The Gemara asks: From where are these matters? From where is it derived that the open space surrounding the cities of the Levites measured a thousand cubits? Rava said: As the verse states: “And the open spaces of the cities, that you shall give to the Levites, shall be from the wall of the city and outward a thousand cubits round about” (Numbers 35:4). The Torah states: Surround the city with a thousand cubits on all sides to serve as an open space. Consequently, the open space is one quarter of the area.

The Gemara asks: Is it one quarter? It is one half. One thousand cubits is exactly half of the two thousand cubits incorporated into the boundary of the cities of the Levites. Rava said: Bar Adda the surveyor explained the calculation to me: You will find this in a city that is two thousand cubits by two thousand cubits. How many cubits is the extended boundary of the city itself, without the corners? Sixteen million square cubits. Squares measuring two thousand by two thousand cubits are appended to each of the four sides of the city. The area of each of these squares is four million square cubits, and the total area of all the additional squares is sixteen million square cubits. How many cubits are the corners? Sixteen million square cubits, as additional squares of two thousand by two thousand cubits are appended to the corners of the outer boundaries of the cities. Subtract eight million square cubits from the area of the extended boundary for the open space around the city; the first thousand cubits beyond the inhabited part of the city must be left as open space, which amounts to areas measuring one thousand by two thousand cubits on each of the four sides of the city, for a total of eight million square cubits. And subtract another four million square cubits from the corners, as sections of the corners are parallel to the open spaces. How much is the sum total of the area of the open spaces? Twelve million square cubits.

The Gemara asks: According to this calculation, how is the open space found to be one quarter of the area? It is more than one-third. The entire area of the extended boundary is thirty-two million square cubits and the open space occupies twelve million square cubits, which is more than one-third of the total area of the extended boundary.
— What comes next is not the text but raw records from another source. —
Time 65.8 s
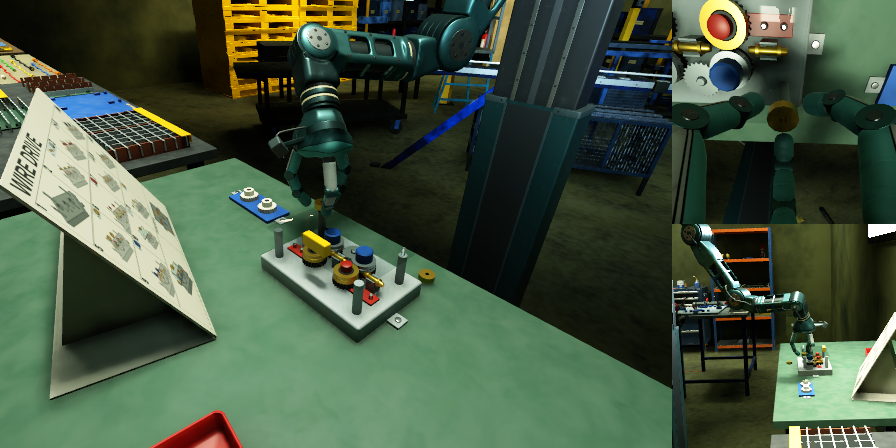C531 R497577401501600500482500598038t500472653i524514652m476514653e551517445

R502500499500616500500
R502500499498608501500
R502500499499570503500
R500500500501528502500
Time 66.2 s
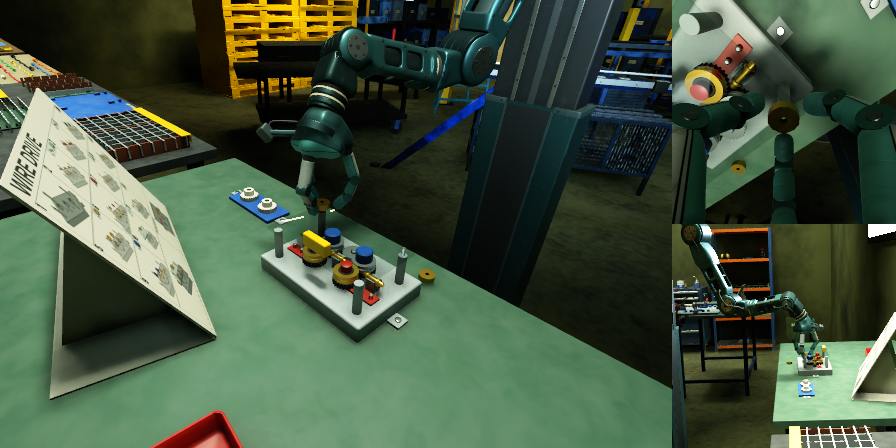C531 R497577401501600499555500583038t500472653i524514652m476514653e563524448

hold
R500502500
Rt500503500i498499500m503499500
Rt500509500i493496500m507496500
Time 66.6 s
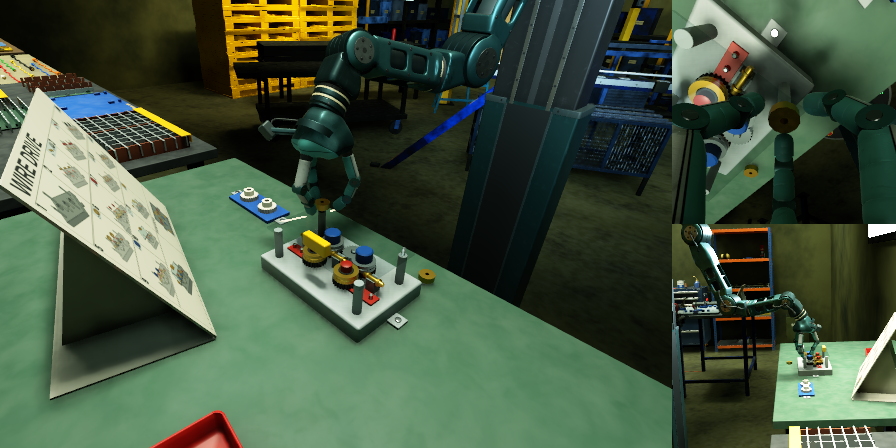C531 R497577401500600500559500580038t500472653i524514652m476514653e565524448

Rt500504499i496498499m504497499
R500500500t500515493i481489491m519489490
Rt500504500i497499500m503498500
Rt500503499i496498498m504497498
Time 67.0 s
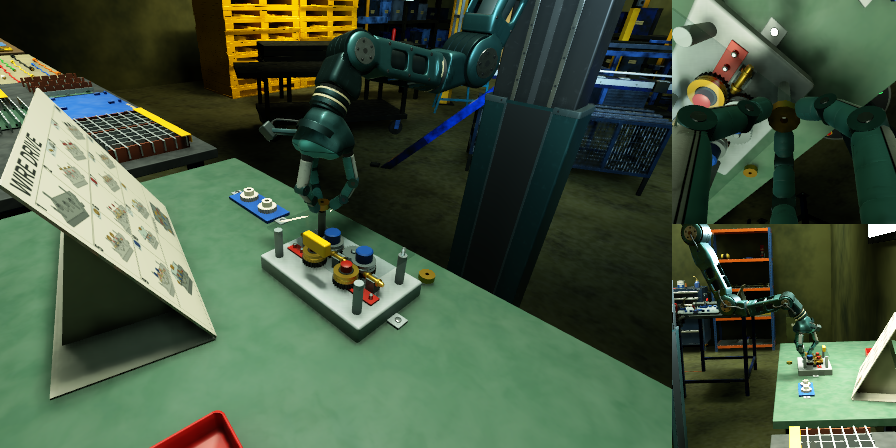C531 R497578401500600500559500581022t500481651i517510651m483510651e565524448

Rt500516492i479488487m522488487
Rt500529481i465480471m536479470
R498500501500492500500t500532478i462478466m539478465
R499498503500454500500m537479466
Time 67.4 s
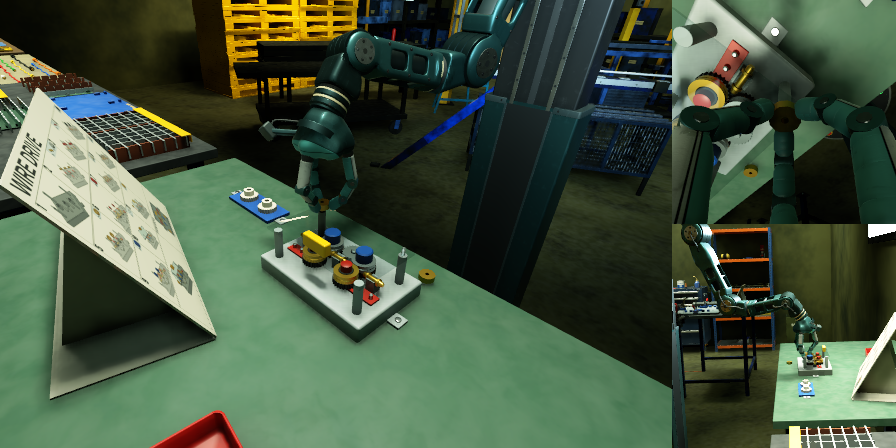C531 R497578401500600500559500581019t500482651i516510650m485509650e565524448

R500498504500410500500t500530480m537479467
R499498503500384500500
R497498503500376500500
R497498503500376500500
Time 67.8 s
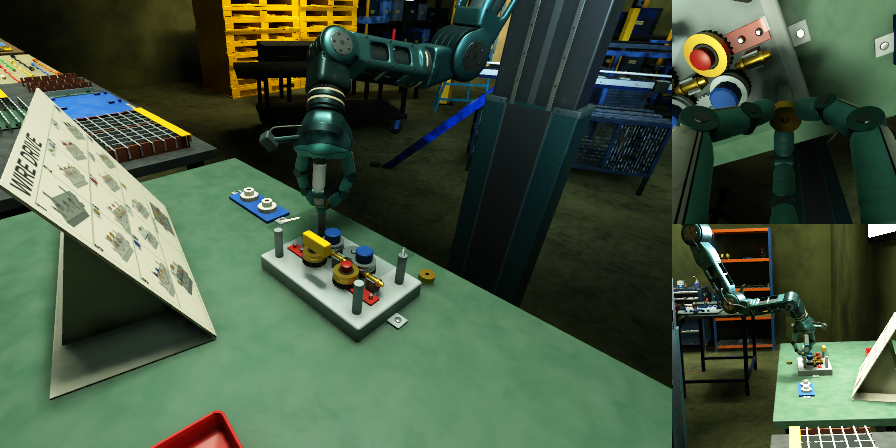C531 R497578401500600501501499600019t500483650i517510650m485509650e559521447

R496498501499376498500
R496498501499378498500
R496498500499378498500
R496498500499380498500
The Gemara explains: Bring the four million square cubits of the city itself and add them to the area of the limit, and you will arrive at the correct ratio. The Gemara asks: The opens space is still one-third, as the total area of the city and its extended boundary is thirty-six million square cubits, and the area of the open space is twelve million square cubits.
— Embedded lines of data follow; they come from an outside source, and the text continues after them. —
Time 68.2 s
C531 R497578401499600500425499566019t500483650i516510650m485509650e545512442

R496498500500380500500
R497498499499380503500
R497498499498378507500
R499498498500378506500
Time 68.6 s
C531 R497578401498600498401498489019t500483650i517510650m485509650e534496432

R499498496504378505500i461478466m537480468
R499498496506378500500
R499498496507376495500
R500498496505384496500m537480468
The Gemara answers: Do you think that this halakha was stated with regard to a square city? It was in fact stated with regard to a round city. The open space beyond the city is also round; however, the total extended boundary is squared, so that the total area of a round city with a diameter of two thousand cubits and its extended boundary is thirty-six million square cubits.

The Gemara explains the calculation: How much larger is the area of a square than the area of the circle? One quarter. Subtract one quarter from the twelve million square cubits of open space, and nine million square cubits are left; and nine is precisely one quarter of thirty-six.

Abaye said: You will also find that the open space is one quarter of the total area in a city that is a thousand cubits by a thousand cubits. How many cubits is the extended boundary of the city without the corners? It is eight million square cubits. Additional areas are appended along each side of the city and extending two thousand cubits beyond the city itself. Each of these areas is two thousand cubits by one thousand cubits, for a total area of two million square cubits. Since there are four of these zones, their total area is eight million square cubits. How many cubits are the corners? They are sixteen million square cubits, as squares of two thousand cubits by two thousand cubits are added to each of the four corners.